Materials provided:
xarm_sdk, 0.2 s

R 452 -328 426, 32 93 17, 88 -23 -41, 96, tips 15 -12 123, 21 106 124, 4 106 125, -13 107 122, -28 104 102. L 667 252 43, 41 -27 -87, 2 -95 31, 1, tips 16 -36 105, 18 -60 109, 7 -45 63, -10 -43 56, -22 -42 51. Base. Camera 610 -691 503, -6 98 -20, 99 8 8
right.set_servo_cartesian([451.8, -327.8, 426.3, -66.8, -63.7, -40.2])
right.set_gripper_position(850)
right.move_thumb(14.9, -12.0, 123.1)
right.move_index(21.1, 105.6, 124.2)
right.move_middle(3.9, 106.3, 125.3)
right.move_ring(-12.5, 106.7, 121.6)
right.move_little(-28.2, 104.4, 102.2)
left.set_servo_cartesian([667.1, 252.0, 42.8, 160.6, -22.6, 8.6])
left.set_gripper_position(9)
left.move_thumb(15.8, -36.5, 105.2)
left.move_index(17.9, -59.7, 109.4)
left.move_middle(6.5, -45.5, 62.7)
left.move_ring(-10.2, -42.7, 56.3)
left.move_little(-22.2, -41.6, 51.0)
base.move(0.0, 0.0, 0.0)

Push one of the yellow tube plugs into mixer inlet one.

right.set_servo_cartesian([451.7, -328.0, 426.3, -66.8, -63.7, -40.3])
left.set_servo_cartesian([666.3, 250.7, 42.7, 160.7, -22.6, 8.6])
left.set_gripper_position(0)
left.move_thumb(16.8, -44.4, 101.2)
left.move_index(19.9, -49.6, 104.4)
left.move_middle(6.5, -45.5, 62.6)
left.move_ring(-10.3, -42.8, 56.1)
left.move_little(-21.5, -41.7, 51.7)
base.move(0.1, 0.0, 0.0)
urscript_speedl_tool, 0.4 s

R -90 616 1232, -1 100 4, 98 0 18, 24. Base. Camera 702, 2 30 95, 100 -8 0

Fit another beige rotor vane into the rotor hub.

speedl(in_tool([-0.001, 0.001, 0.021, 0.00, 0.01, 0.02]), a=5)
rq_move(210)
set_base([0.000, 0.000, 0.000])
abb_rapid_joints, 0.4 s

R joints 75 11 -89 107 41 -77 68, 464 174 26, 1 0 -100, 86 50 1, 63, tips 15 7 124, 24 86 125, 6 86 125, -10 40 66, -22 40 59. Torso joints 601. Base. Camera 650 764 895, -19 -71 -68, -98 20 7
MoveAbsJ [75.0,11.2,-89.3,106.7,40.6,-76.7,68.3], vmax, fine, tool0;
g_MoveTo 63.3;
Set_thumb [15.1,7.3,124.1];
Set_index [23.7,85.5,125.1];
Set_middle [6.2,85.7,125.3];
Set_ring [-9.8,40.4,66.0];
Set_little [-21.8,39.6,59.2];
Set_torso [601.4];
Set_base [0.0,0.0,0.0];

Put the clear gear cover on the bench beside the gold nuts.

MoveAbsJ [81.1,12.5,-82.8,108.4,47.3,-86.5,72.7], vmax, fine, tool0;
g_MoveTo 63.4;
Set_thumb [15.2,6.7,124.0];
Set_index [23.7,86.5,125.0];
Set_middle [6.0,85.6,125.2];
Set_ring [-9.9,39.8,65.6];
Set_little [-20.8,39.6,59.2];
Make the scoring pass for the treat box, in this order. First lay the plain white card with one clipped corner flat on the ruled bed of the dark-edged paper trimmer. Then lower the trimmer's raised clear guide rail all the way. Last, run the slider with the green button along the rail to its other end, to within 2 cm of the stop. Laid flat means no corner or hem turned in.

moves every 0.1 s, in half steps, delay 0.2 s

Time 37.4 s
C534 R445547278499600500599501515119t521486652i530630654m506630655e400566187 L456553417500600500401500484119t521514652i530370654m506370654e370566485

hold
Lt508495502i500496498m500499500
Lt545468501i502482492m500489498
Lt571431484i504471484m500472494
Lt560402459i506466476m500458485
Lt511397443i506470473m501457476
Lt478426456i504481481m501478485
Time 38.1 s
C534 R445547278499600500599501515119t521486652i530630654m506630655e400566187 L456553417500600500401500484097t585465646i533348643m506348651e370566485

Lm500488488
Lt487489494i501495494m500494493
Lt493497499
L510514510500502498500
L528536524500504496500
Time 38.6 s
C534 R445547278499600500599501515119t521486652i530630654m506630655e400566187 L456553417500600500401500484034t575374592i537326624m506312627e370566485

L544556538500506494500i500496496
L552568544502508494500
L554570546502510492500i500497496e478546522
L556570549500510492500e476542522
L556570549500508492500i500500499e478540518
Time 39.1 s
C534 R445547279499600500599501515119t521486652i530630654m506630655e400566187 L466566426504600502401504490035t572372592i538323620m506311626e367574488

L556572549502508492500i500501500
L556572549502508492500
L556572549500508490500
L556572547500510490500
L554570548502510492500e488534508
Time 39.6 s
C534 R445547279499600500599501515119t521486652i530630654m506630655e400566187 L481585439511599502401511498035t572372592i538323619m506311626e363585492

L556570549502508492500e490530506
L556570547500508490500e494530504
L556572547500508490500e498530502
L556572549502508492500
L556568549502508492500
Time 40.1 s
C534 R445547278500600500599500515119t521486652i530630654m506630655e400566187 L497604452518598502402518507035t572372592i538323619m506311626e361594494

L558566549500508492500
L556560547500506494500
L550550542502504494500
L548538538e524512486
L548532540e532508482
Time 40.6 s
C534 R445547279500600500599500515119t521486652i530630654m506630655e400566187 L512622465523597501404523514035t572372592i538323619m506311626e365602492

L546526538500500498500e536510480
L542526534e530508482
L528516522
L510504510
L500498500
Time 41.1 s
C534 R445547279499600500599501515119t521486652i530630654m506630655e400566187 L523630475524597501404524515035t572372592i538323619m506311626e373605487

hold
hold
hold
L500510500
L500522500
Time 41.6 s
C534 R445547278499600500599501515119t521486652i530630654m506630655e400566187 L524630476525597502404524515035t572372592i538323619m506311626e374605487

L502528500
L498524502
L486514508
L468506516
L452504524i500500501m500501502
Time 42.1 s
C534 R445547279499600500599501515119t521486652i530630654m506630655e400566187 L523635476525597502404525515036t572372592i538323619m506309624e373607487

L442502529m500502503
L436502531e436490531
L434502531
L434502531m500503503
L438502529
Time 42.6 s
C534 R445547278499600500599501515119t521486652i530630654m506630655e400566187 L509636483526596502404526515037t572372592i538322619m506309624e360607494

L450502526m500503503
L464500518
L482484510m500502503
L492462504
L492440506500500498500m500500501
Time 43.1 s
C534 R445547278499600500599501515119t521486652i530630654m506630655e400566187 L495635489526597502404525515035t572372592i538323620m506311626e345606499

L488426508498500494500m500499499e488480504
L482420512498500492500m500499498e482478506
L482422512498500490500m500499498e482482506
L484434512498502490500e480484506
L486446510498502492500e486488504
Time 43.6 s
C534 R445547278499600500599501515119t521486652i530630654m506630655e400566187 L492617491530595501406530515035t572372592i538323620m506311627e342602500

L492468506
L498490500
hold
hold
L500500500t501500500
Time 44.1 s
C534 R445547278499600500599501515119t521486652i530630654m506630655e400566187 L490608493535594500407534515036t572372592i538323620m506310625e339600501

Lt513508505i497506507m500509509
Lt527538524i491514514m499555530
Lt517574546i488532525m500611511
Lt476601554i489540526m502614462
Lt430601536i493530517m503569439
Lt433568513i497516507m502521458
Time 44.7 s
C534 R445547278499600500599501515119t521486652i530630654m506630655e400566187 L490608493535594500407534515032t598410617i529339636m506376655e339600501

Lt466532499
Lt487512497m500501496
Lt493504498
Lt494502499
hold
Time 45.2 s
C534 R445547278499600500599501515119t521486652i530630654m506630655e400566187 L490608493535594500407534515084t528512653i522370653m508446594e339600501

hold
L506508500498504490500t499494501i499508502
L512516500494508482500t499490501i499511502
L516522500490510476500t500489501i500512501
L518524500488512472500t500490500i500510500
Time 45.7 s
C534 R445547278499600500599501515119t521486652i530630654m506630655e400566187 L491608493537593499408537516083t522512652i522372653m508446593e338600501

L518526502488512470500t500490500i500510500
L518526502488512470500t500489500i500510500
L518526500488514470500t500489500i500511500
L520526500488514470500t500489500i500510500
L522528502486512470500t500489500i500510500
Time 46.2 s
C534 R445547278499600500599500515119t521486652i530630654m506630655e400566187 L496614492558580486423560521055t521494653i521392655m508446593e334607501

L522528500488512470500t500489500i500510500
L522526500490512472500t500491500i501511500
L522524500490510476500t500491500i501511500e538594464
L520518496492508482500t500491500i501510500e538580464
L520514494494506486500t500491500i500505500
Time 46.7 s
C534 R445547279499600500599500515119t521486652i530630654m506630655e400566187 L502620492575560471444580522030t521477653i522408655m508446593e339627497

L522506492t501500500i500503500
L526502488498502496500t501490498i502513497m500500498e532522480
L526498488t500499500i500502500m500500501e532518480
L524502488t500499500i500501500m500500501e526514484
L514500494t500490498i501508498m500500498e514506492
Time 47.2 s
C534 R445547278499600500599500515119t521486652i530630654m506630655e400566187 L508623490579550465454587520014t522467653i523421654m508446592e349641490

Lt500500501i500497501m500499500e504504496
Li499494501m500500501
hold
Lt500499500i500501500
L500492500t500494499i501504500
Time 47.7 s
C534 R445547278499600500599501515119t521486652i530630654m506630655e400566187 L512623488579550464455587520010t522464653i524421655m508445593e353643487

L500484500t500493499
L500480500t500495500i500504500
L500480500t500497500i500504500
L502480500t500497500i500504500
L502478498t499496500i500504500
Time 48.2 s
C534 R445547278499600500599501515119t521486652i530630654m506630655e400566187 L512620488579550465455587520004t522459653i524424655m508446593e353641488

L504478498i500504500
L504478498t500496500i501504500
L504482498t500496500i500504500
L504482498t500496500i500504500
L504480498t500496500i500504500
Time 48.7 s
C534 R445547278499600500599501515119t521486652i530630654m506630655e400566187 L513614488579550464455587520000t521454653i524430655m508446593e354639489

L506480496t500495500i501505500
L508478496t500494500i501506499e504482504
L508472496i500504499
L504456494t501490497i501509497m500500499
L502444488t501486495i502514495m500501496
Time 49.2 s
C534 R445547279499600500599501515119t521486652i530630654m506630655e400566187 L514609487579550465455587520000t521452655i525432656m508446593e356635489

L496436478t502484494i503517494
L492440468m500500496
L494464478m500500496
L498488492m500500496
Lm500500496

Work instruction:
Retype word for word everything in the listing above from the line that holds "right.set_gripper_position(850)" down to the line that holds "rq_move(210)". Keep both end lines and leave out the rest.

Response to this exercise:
right.set_gripper_position(850)
right.move_thumb(14.9, -12.0, 123.1)
right.move_index(21.1, 105.6, 124.2)
right.move_middle(3.9, 106.3, 125.3)
right.move_ring(-12.5, 106.7, 121.6)
right.move_little(-28.2, 104.4, 102.2)
left.set_servo_cartesian([667.1, 252.0, 42.8, 160.6, -22.6, 8.6])
left.set_gripper_position(9)
left.move_thumb(15.8, -36.5, 105.2)
left.move_index(17.9, -59.7, 109.4)
left.move_middle(6.5, -45.5, 62.7)
left.move_ring(-10.2, -42.7, 56.3)
left.move_little(-22.2, -41.6, 51.0)
base.move(0.0, 0.0, 0.0)

Push one of the yellow tube plugs into mixer inlet one.

right.set_servo_cartesian([451.7, -328.0, 426.3, -66.8, -63.7, -40.3])
left.set_servo_cartesian([666.3, 250.7, 42.7, 160.7, -22.6, 8.6])
left.set_gripper_position(0)
left.move_thumb(16.8, -44.4, 101.2)
left.move_index(19.9, -49.6, 104.4)
left.move_middle(6.5, -45.5, 62.6)
left.move_ring(-10.3, -42.8, 56.1)
left.move_little(-21.5, -41.7, 51.7)
base.move(0.1, 0.0, 0.0)
urscript_speedl_tool, 0.4 s

R -90 616 1232, -1 100 4, 98 0 18, 24. Base. Camera 702, 2 30 95, 100 -8 0

Fit another beige rotor vane into the rotor hub.

speedl(in_tool([-0.001, 0.001, 0.021, 0.00, 0.01, 0.02]), a=5)
rq_move(210)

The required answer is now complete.